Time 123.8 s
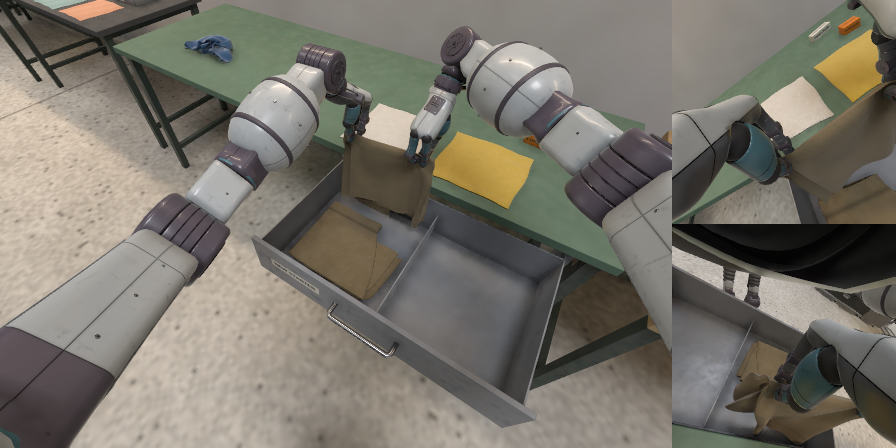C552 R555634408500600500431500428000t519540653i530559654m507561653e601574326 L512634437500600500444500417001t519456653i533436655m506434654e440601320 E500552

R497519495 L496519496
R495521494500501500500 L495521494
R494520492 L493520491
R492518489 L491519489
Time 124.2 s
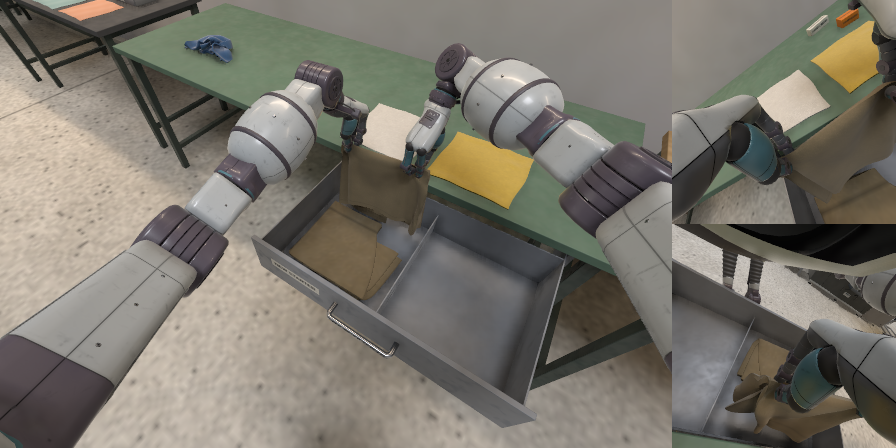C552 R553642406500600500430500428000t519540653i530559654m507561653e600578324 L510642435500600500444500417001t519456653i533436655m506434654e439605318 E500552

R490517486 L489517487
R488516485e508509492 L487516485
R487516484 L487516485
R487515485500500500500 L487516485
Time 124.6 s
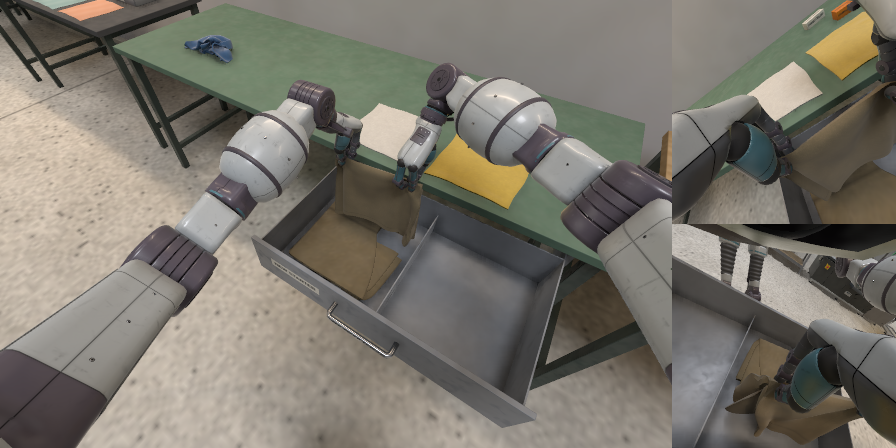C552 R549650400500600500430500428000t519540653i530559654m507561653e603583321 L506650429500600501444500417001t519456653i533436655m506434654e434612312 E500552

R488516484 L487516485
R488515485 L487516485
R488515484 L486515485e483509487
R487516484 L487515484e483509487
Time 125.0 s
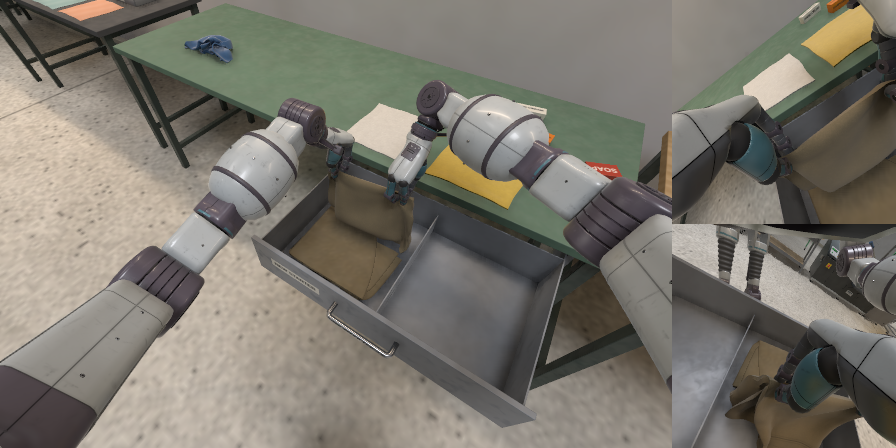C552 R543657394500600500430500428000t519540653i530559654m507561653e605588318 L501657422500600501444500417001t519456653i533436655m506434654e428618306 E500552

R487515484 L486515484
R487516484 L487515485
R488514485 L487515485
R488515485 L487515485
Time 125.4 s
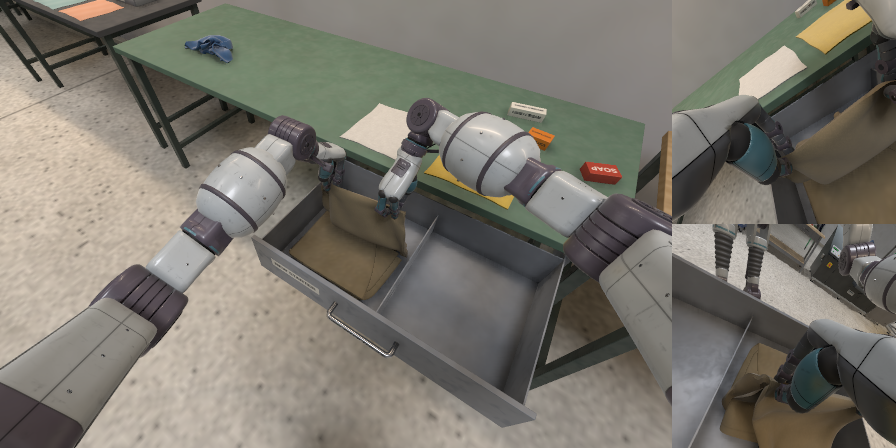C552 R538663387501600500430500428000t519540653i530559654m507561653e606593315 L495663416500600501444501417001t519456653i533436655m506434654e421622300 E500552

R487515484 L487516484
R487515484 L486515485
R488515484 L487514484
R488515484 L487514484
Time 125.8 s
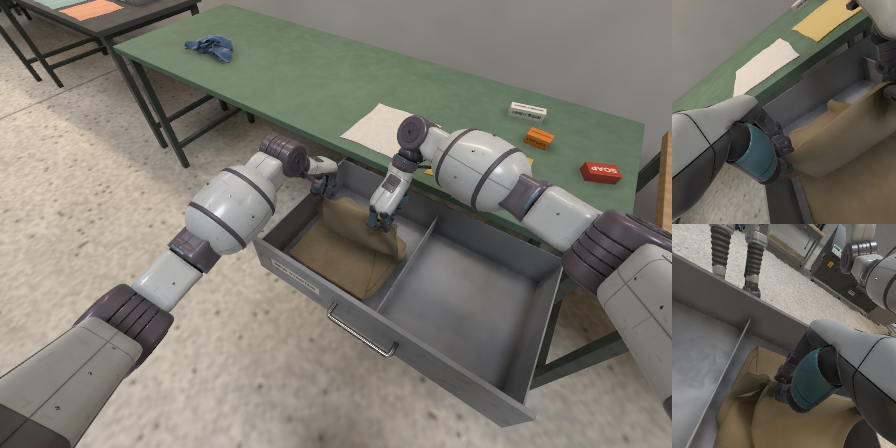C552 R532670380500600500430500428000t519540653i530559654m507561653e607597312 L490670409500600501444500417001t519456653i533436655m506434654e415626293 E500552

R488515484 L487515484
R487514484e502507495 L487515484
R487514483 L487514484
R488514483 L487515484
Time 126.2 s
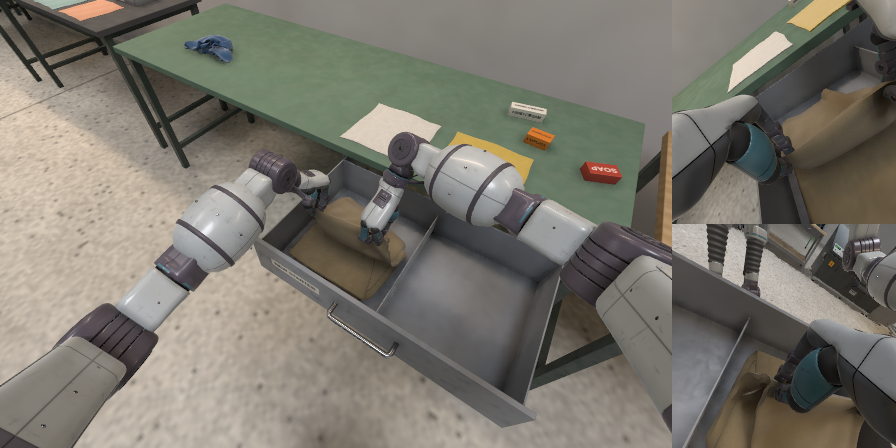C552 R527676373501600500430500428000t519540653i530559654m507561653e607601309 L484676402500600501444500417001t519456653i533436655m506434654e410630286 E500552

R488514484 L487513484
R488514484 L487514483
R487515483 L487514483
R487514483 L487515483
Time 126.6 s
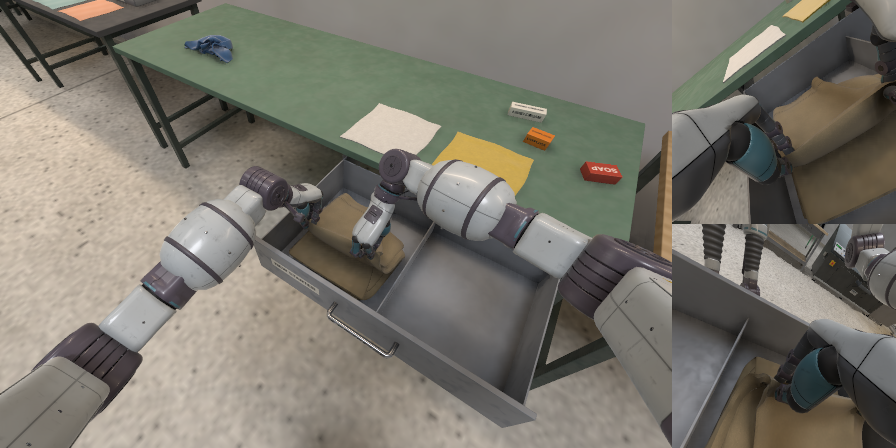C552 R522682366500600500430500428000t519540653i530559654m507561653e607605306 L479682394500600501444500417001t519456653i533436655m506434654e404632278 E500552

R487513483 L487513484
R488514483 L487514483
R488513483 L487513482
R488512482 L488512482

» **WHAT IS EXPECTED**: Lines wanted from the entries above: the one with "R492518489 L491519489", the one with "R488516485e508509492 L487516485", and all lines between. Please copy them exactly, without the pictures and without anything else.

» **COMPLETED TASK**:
R492518489 L491519489
Time 124.2 s
C552 R553642406500600500430500428000t519540653i530559654m507561653e600578324 L510642435500600500444500417001t519456653i533436655m506434654e439605318 E500552

R490517486 L489517487
R488516485e508509492 L487516485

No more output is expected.